The violence of the last ten days, or so, stems from the failure of both sides to adhere to the terms of the Egyptian brokered truce, which expired December 19, 2008. However, one must recall that Hamas abided by the terms of the cease-fire until Israel’s November 4, 2008 air strike into Gaza that killed five people and wounded many more. As always happens in this region, tensions and violence escalated through a series of retaliatory strikes.

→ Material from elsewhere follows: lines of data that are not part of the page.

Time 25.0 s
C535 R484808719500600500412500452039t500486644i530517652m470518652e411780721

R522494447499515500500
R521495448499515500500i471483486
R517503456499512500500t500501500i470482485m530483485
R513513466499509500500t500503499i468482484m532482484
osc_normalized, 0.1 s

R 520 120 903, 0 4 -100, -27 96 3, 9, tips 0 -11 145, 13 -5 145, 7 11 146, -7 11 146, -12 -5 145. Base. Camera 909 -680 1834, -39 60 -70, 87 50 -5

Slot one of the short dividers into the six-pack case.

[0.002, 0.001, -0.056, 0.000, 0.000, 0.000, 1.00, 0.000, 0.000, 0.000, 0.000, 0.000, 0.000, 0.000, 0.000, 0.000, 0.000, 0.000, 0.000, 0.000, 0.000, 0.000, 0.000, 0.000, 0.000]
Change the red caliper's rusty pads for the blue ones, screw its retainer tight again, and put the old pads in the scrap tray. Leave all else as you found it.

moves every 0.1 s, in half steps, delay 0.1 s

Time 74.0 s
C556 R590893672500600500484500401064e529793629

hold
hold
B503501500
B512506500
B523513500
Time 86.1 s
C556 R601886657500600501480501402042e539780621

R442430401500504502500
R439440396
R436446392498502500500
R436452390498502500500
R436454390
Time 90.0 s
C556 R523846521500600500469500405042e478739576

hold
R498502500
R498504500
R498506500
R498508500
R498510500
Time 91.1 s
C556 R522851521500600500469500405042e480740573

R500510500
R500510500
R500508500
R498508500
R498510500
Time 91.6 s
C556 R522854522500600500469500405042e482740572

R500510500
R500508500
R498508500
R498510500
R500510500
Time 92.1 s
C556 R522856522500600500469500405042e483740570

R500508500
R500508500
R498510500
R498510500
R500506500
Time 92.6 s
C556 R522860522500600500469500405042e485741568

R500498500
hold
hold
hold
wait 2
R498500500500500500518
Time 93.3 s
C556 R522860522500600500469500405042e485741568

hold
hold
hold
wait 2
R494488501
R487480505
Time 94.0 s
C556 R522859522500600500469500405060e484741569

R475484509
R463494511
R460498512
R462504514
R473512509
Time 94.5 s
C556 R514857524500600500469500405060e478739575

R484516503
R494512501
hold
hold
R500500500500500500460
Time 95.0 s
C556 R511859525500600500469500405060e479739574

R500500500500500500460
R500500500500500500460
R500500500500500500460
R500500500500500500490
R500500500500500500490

French President Nicolas Sarkozy, who has been pressuring both sides to accept a truce, is now in the middle-east. He made stops in Egypt, the West Bank, and Israel today. He met with Palestinian President Mahmoud Abbas in Ramallah, where he gave a press conference condemning both Hamas and Israel. Meanwhile, U.S. UN Ambassador Zalmay Khalilzad has been instructed by State Department Officials (probably including Condoleeza Rice) to torpedo any efforts by the Arabs to request assistance from the UN Security Council. While French President Sarkozy has been even-handed in his criticism, President George W. Bush has continued his unflinching support for Israel: “I understand Israel’s desire to protect itself. The situation now taking place in Gaza was caused by Hamas.” President-elect Obama has been silent on the issue of Gaza. He has continued his mantra: “There is one President at a time.” True, but, like Representative Barney Frank, I think he “seriously overestimates the number of Presidents we have.” I think that since he is going to be President in… 15 days, it matters what he thinks. Since the Bush camp has decided to sit on their hands, he should at least voice an opinion. Perhaps he does not want to express an opinion that is at odds with the current President, thus undermining anything Bush says, but I think that the violence is such that it requires a response.